At DistribuTECH 2015, Duke Energy held a session about their Phase 2 project (COW II) of the Coalition of the Willing initiative.
Stuart Laval, Smart Grid Technology Manager at Duke, presented an overview of the COW II project. At most utilities the current architecture is a collection of proprietary application silos with no field interoperability. What interoperability there is is via the enterprise service bus in the central control office. Duke is proposing a distributed intelligence platform (DIP) with seamless interoperability in the field. Duke's plan is to implement a Common Information Model (CIM) into an OpenFMB field message bus which is based on mature standards - OMG Data Distribution Service and Message Queue Telemetry Transport (MQTT) which is now an OASIS Standard. CIM provides semantics in the form of standardized object model representations.
The use case is a islandable microgrid. The microgrid will include solar and battery storage and will use wireless to support field communication between all the devices on the distribution grid.

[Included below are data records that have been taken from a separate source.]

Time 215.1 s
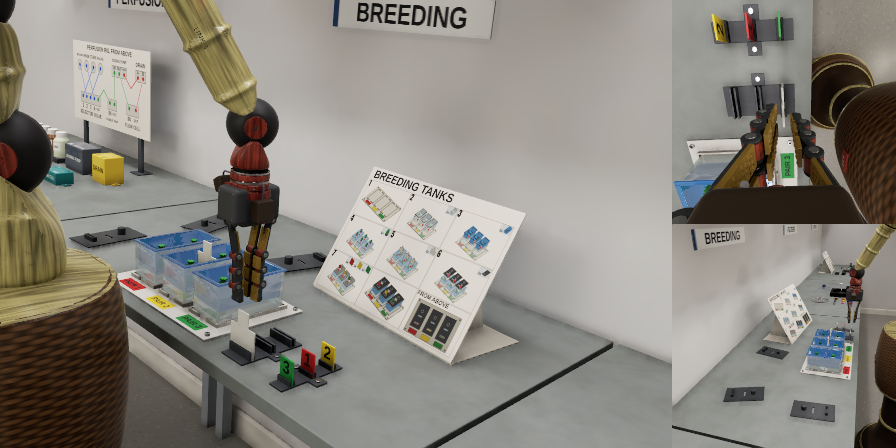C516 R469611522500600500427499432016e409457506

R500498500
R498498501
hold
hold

Some of the objectives of the COW II project are
- Demonstrate operation of an islandable microgrid utilizing solar PV and battery storage.
- Demonstrate a functioning distributed intelligence architecture.

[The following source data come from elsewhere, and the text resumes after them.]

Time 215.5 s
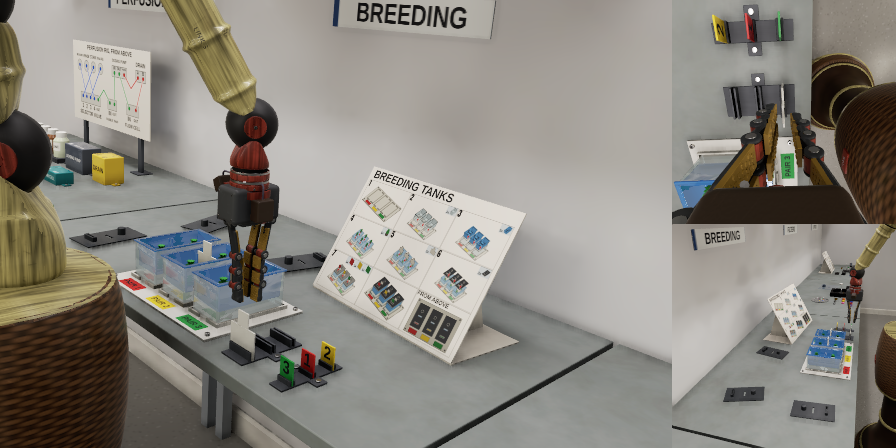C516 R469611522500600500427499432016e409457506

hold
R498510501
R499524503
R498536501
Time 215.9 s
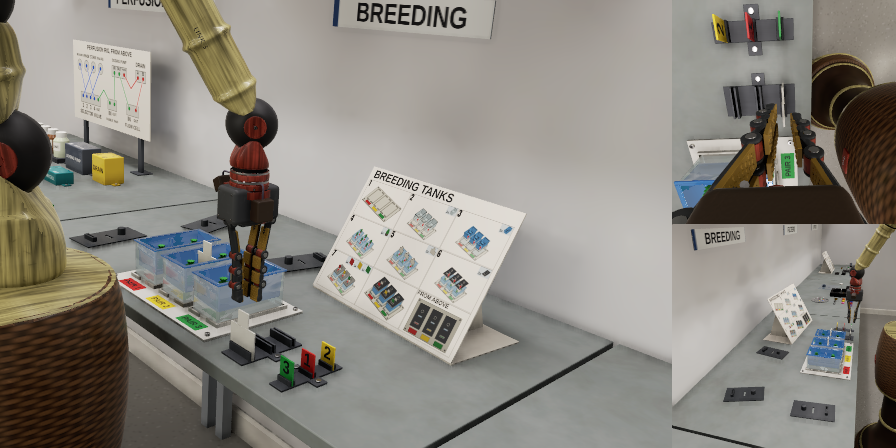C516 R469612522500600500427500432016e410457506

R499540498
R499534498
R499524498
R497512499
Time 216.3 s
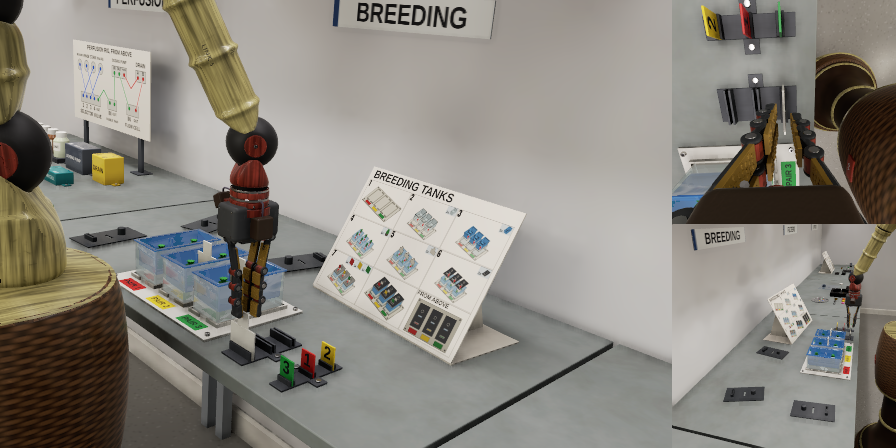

- Demonstrate interoperability based on CIM between open publish/subscribe standard protocols including DDS and MQTT.
- Develop and demonstrate "edge of the grid" applications such as volt/var and solar smoothing.
- Demonstrate live interoperability at DistribuTECH 2016.
Duke has lined up 25 vendor partners to support the COW II effort. For most types of equipment, there are two vendor partners that can provide the equipment. For example, Elster and Itron manufacture smart meters.
A key part of the demonstration is a field message bus based on open standards. Duke is working with a number of partners to support this effort.
- Smart Grid Interoperability Panel (SGIP)
- North American Energy Standards Board (NAESB)
- National Renewable Energy Lab (NREL) DOE INTEGRATE project
- EPRI Integrated Grid program
- CPS Energy "Grid of the Future" deployment in San Antonio
The Smart Grid Interoperability Panel (SGIP) has already created an OpenFMB working group to support this effort.